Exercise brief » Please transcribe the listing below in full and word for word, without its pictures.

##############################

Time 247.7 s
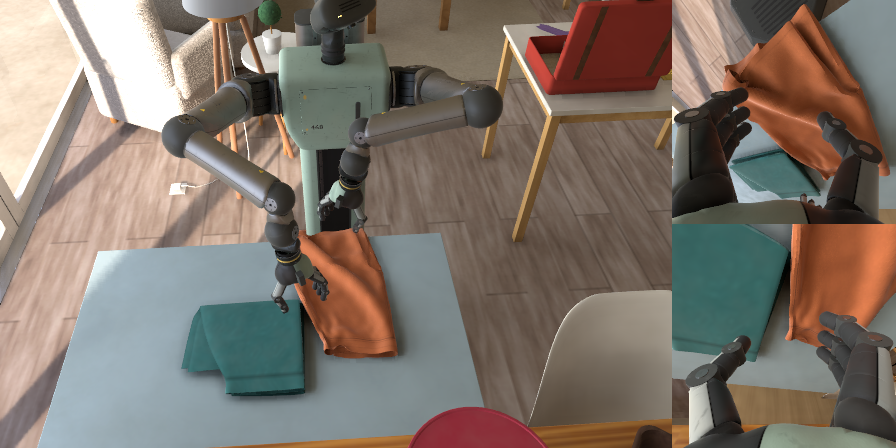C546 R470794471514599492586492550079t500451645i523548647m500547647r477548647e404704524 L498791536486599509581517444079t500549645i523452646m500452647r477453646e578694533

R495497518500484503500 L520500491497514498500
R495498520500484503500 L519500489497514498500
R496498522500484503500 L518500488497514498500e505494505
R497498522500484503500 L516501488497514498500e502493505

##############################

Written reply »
Time 247.7 s
C546 R470794471514599492586492550079t500451645i523548647m500547647r477548647e404704524 L498791536486599509581517444079t500549645i523452646m500452647r477453646e578694533

R495497518500484503500 L520500491497514498500
R495498520500484503500 L519500489497514498500
R496498522500484503500 L518500488497514498500e505494505
R497498522500484503500 L516501488497514498500e502493505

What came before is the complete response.